Все это - предыстория. А сама повесть такова. Знакомый с грустью в голосе сообщил, что их предприятие переводят с 8-часового рабочего дня на 12-часовый. 5 раз в неделю. Итого - 60 часов. В месяц при 22 рабочих днях - 264 часа. Естественно, что на таком предприятии почти 90% - "русские". Естественно, что переводят не просто так, предприятие, на котором работает знакомый, видит в этом выгоду: будет сокращено число людей. Отчего и расходы самого предприятия сократятся. Но! Уловка, что при этом вырастет зарплата, не работает уже потому, что вырастут и отчисления с зарплаты - подоходного налога, медицинского, страхового. Выгода для рабочего попросту невелика - при том, что никакого просвета он не увидит, пиздяча с утра до вечера и с вечера до утра. О чем я сам могу свидетельствовать. Но у меня хотя бы гипотетически есть шанс отказаться от сверхурочных. У него такого шанса не будет. Потому что 12-часовый день будет законодательно закреплен. А вернее, специальным распоряжением регионального инспектора Министерства Труда. Есть очень тяжелое подозрение, что за всем этим стоит государство. Число предприятий, переходящих на 12-часовый день, с каждым годом растет. Соответственно, будут расти и доходы в казну - от налоговых поступлений, которые, как я сказал, тоже возрастут.
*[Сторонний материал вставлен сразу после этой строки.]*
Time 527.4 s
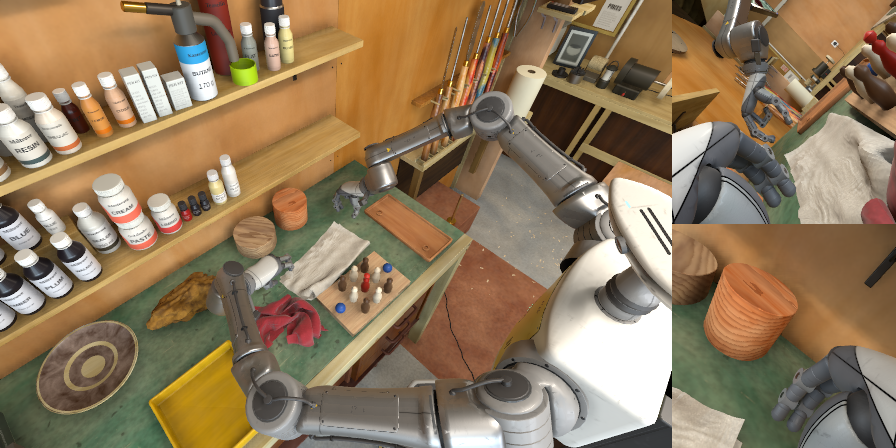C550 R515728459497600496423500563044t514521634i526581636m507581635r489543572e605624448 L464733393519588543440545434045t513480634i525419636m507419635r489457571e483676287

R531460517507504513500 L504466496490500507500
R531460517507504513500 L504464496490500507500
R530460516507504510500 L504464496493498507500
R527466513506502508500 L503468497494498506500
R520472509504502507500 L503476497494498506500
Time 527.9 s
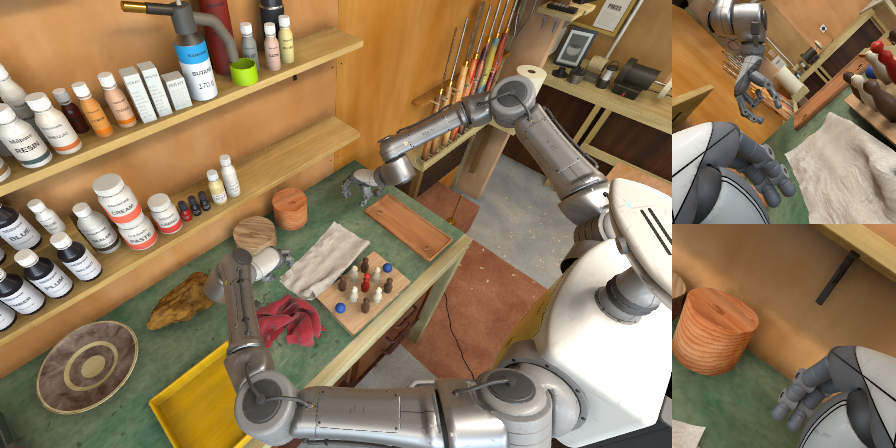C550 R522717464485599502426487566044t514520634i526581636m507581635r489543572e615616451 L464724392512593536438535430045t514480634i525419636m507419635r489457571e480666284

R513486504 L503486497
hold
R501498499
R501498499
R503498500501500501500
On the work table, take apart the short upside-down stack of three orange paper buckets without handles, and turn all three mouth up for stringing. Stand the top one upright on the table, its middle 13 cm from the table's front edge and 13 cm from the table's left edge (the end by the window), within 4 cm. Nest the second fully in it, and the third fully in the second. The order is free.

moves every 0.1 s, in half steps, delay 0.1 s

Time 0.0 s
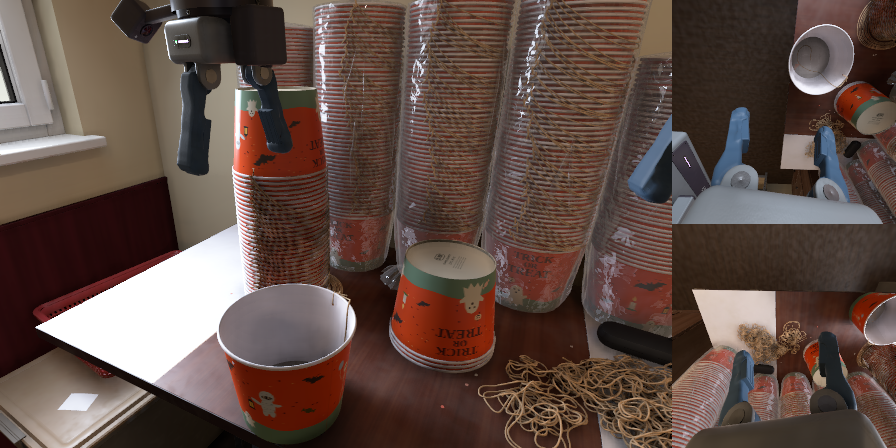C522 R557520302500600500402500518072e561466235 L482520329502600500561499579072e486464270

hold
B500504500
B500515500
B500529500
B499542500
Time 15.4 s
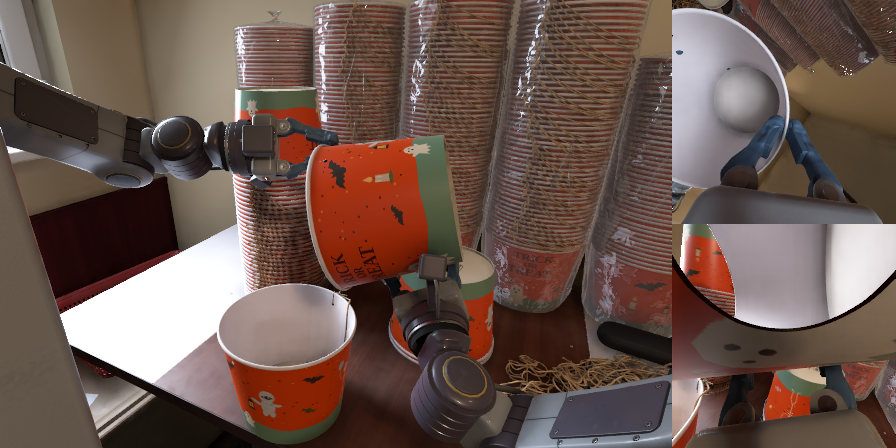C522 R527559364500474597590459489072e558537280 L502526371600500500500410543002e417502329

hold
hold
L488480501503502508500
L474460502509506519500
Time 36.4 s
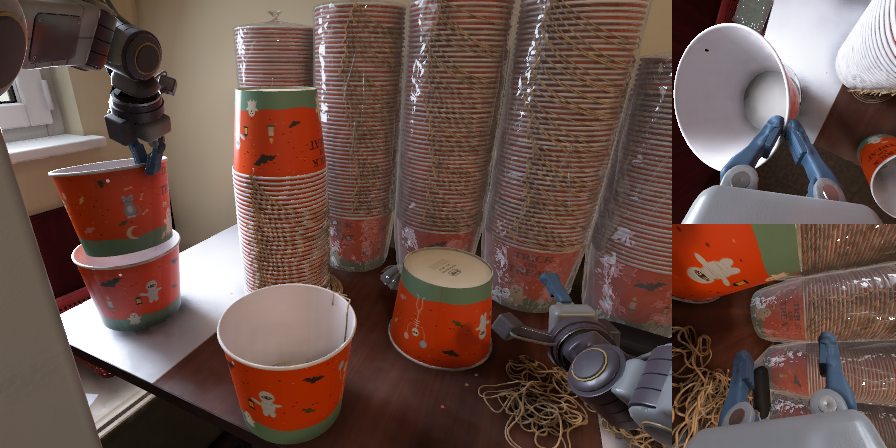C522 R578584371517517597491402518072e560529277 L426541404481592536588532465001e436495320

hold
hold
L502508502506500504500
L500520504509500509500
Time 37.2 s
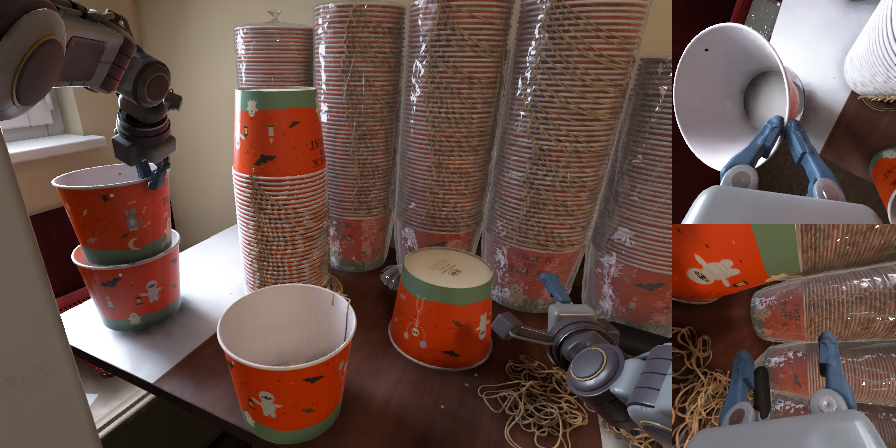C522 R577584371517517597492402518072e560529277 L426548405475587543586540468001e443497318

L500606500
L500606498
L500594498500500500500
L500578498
У меня, конечно, напрашивается вопрос к тем сволочным чиновникам, что проталкивают подобные соглашения: они сами готовы за добавочные 300-500 долларов в месяц посылать умирать своих детей на производства? Вот что эти люди, олицетворяющие власть в стране, могут мне или знакомому, или соседу, такому же трудяге, предложить? Гайдна? Для них он очередной фраер, обер-поц. Какой-нибудь заманчивый вариант сионизма? Эта вещь пропахла нафталином. Нет, лишь только - коррумпированных политиков, чувство незащищенности от возможных обстрелов, криминализацию общества, дурное образование для детей, хамское отношение, как к быдлу, на работе. А то и вовсе - напротив, отсутствие даже самой примитивной работы. Небыдло работает строго по закону 43 часа в неделю, в кондиционированных помещениях, имея при том все привилегии, бонусы и, несмотря на плаксивые слова о кризисе, два-три раза в год поездки за границу. Небыдло считает своим долгом пиздеть с трибуны время от времени в трудные минуты о единстве народа. Но оно вовсе не собирается - и не умеет - делать выводы, устанавливать причины явления и предвидеть его последствия. 12-часовый рабочий день дает малюсенькую денежную выгоду для основной массы "русских", "сидящих" на минимуме (или чуть больше). А в приходную статью следует занести: перманентную усталость, основу многих заболеваний, оставленных без родительского присмотра детей, неполноценные семейные отношения - в том плане, что семья типа "здравствуй - до свидания" подобна плохо просмоленной лодке: не тонет, однако и не плывет. И самое главное: отвращение, которое заслужила эта власть, но которое по ошибке проецируется на саму страну.
Мы - большинство, приговоренное к смерти через каторжный труд. И, правда, на кой хуй нам нужен Гайдн?